The one difference is that humans are created with the ability to think, create and ‘change the course’; at least that is the understanding. Our race has been awarded the enviable aptitude to question and study, to modify settings as we deem to like. And ‘science’ has made remarkable strides to grant us more comfort and tools to prolong our stay, to surmount obstacles, to conquer, to explore and even dare to challenge the Creator’s designated plans. And at times we do seem to claim to know as much if not more than the designer, that our knowledge of science can decipher the intricacies of the original intentions and perhaps we may even become capable of circumventing the ultimate goal. Those with humility and a conviction of a higher presence may allow that we may never discover the end point of the bigger picture. If we were to accept the presence of a Divine Determinant (DD), a variable constant, a God Factor that ultimately dictates the outcome, such discretion and modesty may be comforting attributes. But sadly, such an assumption of a higher faculty often evades inclusion by the strictly scientific minds.
Perhaps the most disconcerting aspects of scientific postulates are their constantly changing announcements based on new findings that are corroborated by new breakthroughs. Consequently, we are inundated by modified guidance, revised instruction, worrisome warnings, and fresh remedial measures. And often the new knowledge is totally contradictory to what we were advised earlier, alarming us of our folly and arousing guilt, that it becomes hard to accept any of such proposals that are changing overnight. At times rumors are disconcerting that a certain agent or advice may have been promoted for financial gains by corporate greed adding to concerns in the unsuspecting consumers.
Being in the field of healthcare for almost fifty years, catering to the needs of patients, advising, warning, promising and prescribing, I learned that doctors played ‘gods’ as we appeared to patients.
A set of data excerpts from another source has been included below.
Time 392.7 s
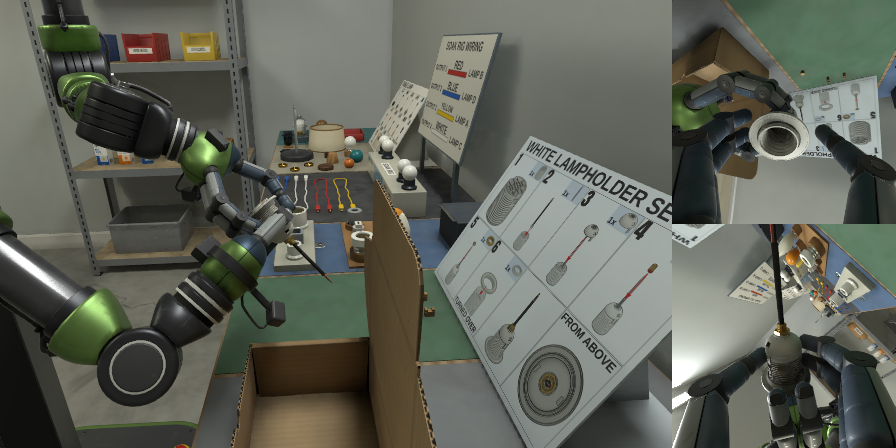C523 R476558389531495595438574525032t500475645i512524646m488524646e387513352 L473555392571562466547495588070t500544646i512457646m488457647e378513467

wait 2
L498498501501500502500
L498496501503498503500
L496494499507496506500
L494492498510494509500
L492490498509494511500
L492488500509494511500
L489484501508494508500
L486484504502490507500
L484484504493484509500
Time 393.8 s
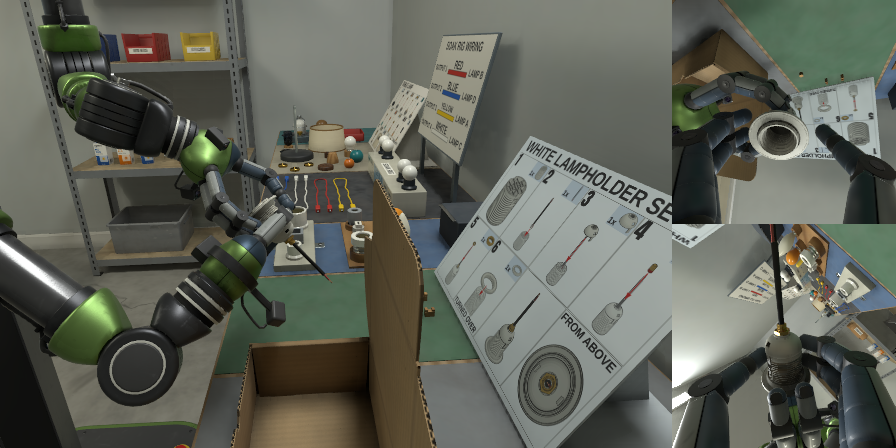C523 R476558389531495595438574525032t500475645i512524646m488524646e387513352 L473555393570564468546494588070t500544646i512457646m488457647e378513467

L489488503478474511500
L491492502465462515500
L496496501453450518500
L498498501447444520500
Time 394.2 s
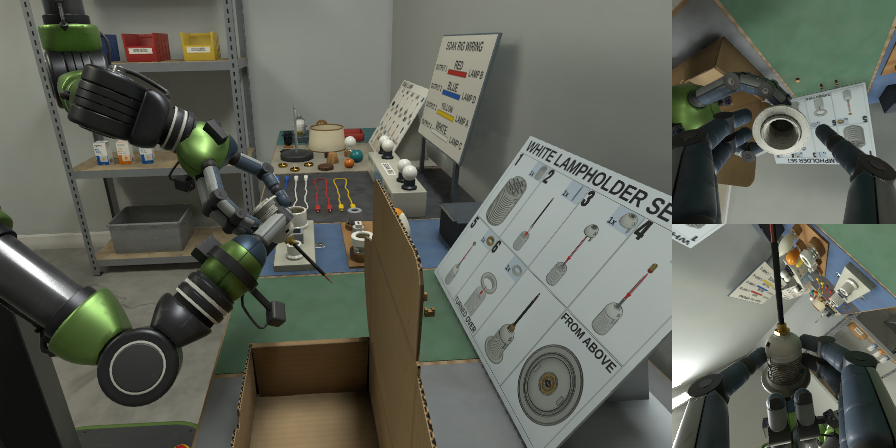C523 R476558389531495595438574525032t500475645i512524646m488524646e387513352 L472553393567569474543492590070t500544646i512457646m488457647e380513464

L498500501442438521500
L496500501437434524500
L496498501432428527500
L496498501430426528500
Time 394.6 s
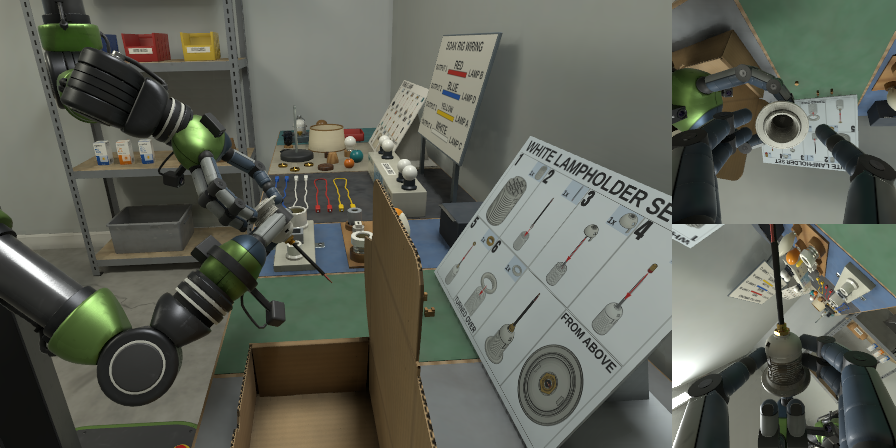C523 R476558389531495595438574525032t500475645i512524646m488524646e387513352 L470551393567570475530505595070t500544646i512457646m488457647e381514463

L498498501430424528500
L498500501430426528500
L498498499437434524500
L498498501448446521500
Sadly many of us even convinced ourselves to fit in that role. And periodically as I glanced back, my instructions and prescriptions over the years kept changing, as ‘new information’ poured in replacing the old ones, as I often felt lost questioning the competence of my practice, even that of the medical profession.
We shuffle with differing diets, changing medications, exercise regimen, surgical procedures, technological innovations and altered philosophies creating confusion and suspicion among the hapless patients. The controversies about high-carb-no-carb diet, good or bad coconut oil, the role of supplements like coenzymes, garlic or turmeric, or trace metals, functions of cholesterol, theories about diabetes or acidosis are disgracefully uncomforting. It is awkward and impractical to keep track of the ever-changing explanations and updating our habits.
Like a staged presentation of epic Mahabharata, where many players arrive, perform and move on, handling our health and life has become an ongoing drama meddling with an abundance of information (thanks to Google) that are hard to comprehend and often confusing. Having said that, in general, we are doing better, and living longer. The acceptance by the West of our old practice of yoga, and meditation, along with a curiosity in the vegetarian diet and Ayurvedic line of treatment are encouraging signs.
In an overall attempt to understand the elemental essence about life and living, it may be comforting to accept with humility that there is a higher authority in charge of our management and an essential practice of moderation in everything, enjoying what is appealing to our senses but not in excess, as we focus on rehearsing our minds to stay alert and tranquil.